Hi Dakota123, Buzz here. I'm thinking it depends what airplane you're flying.
I'm fond of Champs and Cubs, they don't come with flaps (well, the Super Cubs do) so we slip to dump excess altitude most of the time. And Crosswind landings are always in a slip for me, when landing a taildragger you -really- need to keep the runway,prop,tail all in a line. If you crab when you touch down you'll ground loop and end up where the nose was pointing (after an exciting ride).
So... in an Aeronca Champ the airspeed indicator gets inaccurate, but that's not a big problem on final (yeah, right.) because my eyes are outside. I'll start final approach at 60-65 mph, keeping extra altitude (engine failure in the pattern, can I at least get inside the airport fence?)
On short final, I'll do a forward slip to dump the excess altitude. Sometimes I've seen more or less 45 mph (Vs is 38) and feel a lot of buffeting if I'm at full travel on the rudder and stick. But it only takes about a wingspan of altitude loss to recover once you neutralize the controls. A few times I've kept my approach speed high (75 mph -almost cruise speed) and slipped, target speed over the fence is 55 mph. That's worked also.

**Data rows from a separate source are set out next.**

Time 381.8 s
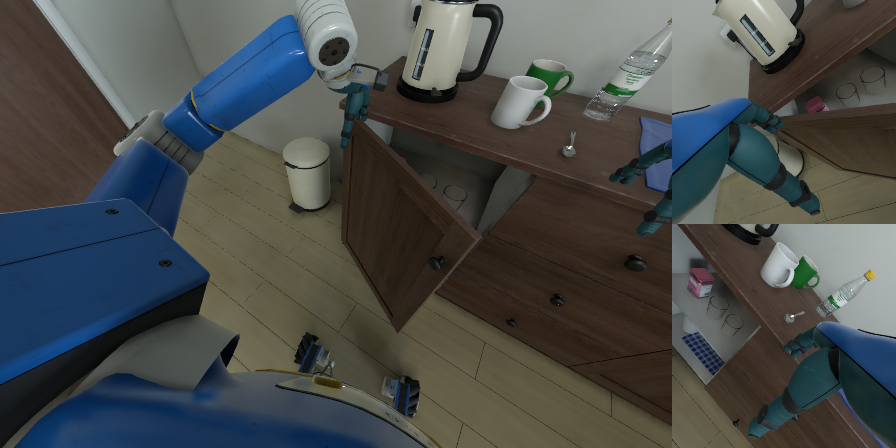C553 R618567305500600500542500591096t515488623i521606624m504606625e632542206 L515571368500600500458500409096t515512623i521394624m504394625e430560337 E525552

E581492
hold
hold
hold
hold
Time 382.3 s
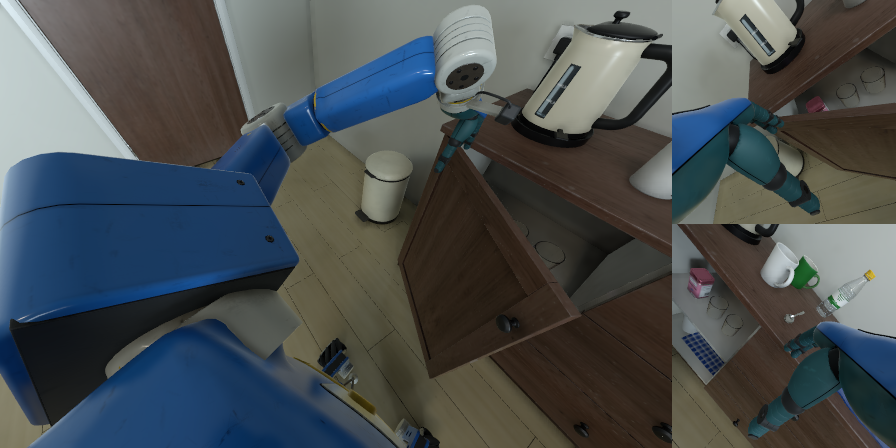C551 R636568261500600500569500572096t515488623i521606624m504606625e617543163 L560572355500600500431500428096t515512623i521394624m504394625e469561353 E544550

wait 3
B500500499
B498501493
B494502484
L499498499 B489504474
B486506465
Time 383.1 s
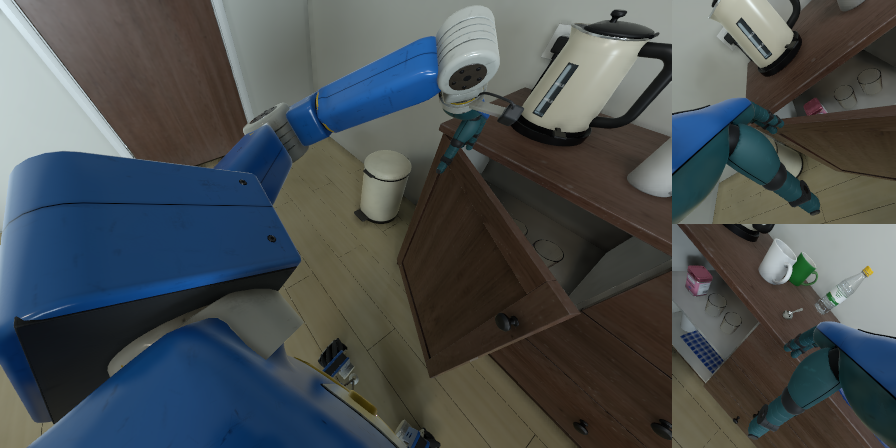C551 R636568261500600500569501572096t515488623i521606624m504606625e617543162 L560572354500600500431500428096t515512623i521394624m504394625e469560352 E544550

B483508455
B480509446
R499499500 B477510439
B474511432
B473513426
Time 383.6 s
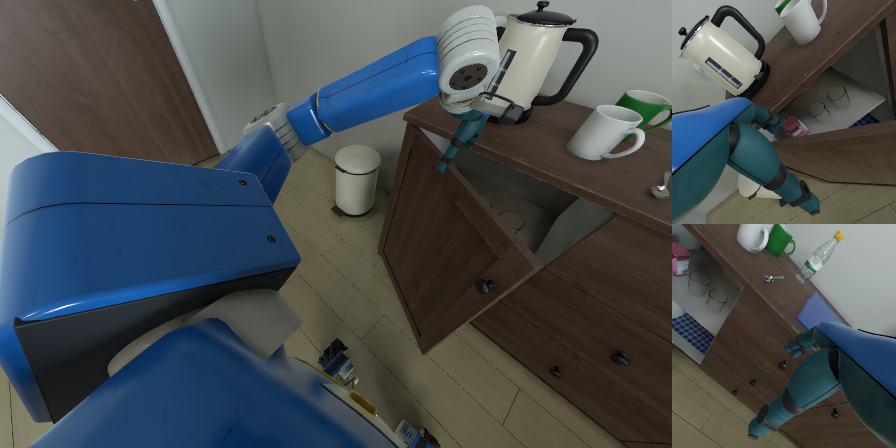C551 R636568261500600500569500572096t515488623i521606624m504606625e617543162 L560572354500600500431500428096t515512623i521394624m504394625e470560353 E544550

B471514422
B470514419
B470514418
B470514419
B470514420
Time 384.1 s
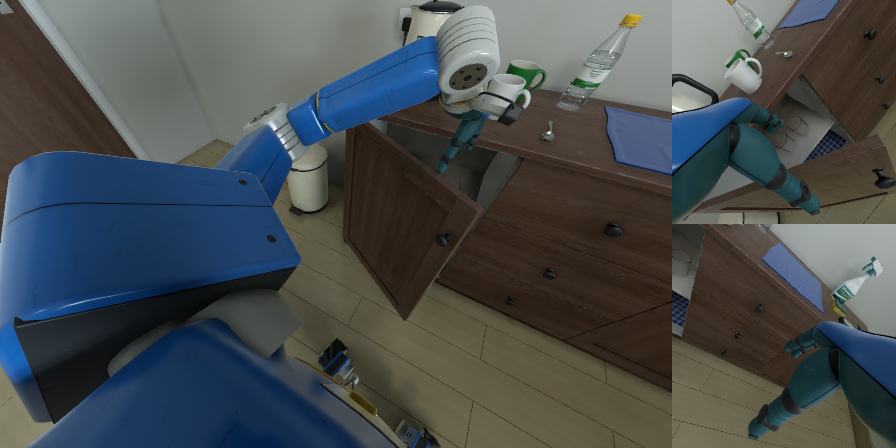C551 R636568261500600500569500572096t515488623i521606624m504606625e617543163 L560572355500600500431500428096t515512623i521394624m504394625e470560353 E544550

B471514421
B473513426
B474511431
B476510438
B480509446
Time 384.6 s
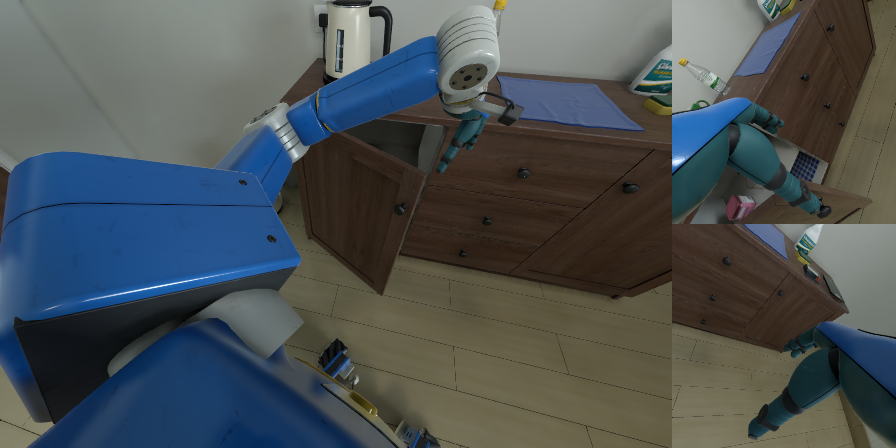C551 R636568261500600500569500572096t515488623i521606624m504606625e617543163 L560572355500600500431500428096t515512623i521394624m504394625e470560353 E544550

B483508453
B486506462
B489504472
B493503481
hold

On the Champs and Cubs, if I were to stall in a slip, the wing unloads. So the aileron input neutralizes, but the rudder input is still quite strong. So you end up with the wings leveling and you wonder why you've got all that yaw... many tailwheel pilots become sensitive with our feet. If I were to stall with a Skid... that's how you start a spin. (another topic, everybody should learn how)
The Cessna's POH admonishes the pilot not to slip with flaps deployed - under some circumstances the nose is supposed to bobble up and down. I'm thinking it's also hard on the flap attach brackets (thinking as an aircraft mechanic)

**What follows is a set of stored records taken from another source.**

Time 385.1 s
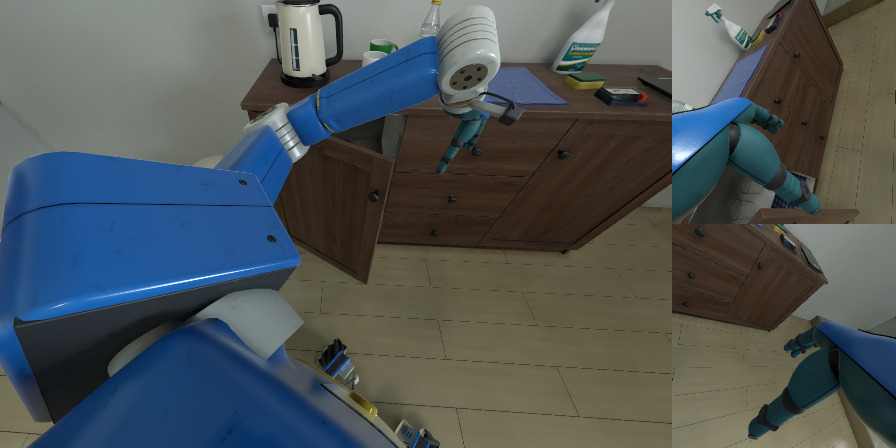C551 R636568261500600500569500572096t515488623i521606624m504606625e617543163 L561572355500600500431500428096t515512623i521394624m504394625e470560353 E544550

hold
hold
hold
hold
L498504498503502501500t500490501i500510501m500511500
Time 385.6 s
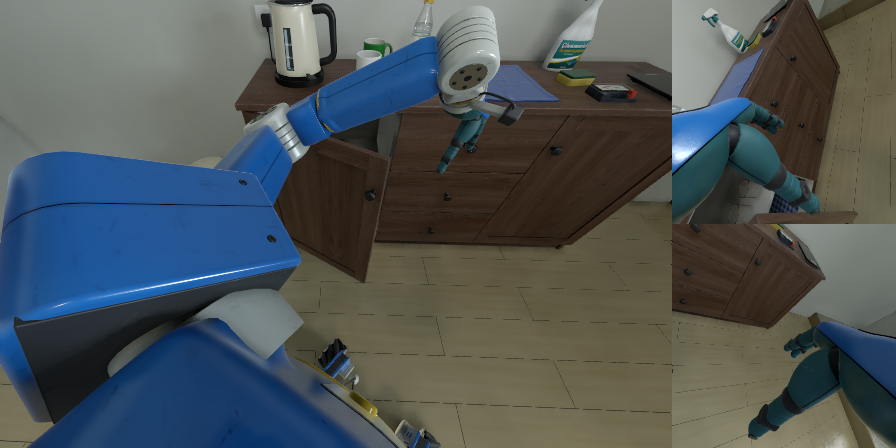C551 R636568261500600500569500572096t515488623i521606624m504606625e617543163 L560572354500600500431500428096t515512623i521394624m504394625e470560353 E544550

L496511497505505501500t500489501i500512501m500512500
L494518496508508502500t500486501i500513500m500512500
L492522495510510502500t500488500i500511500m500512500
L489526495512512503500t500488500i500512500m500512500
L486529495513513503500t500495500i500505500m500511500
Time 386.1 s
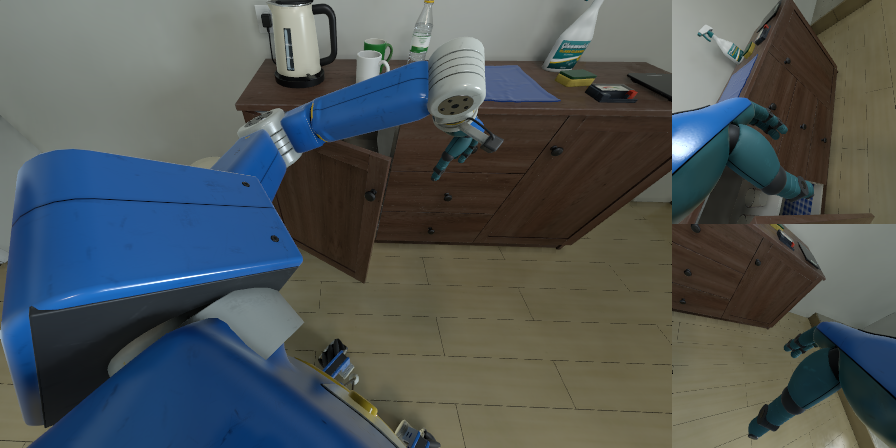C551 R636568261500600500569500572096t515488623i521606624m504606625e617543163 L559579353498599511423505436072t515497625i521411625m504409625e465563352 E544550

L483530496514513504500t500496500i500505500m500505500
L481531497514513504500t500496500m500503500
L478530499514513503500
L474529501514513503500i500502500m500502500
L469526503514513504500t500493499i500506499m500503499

Notice on the C-150 series aircraft, the Static port is on the left forward fuselage. If you were to left slip, then the static port is now in an area of high (impact) pressure instead of neutral pressure. On the Champ it's on a tube out on the strut, and has 3 or 4 microscopic holes to try and get a neutral reading.

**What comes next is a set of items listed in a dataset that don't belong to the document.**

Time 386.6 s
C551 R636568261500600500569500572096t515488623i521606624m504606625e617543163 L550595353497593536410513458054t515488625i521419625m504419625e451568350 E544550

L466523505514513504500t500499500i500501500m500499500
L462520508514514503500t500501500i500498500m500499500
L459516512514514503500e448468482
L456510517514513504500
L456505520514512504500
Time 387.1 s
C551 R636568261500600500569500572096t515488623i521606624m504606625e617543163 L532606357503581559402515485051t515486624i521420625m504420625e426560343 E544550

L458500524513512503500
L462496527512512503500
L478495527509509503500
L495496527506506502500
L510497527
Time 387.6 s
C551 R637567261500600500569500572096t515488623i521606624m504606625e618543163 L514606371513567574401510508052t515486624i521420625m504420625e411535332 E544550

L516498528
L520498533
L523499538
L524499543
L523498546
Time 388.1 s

One factor in not paying strict attention to the airspeed is that I've got my eyes outside looking for other traffic, looking to see what the wind is doing to me. I'm flying trimmed, using attitude, and control pressures to deal with my airspeed. In a slip, I do have to hold the controls there - the Champs and Cubs really want to return to neutral and whatever speed they were trimmed for.
And all this might not apply to a modern, high tech airplane.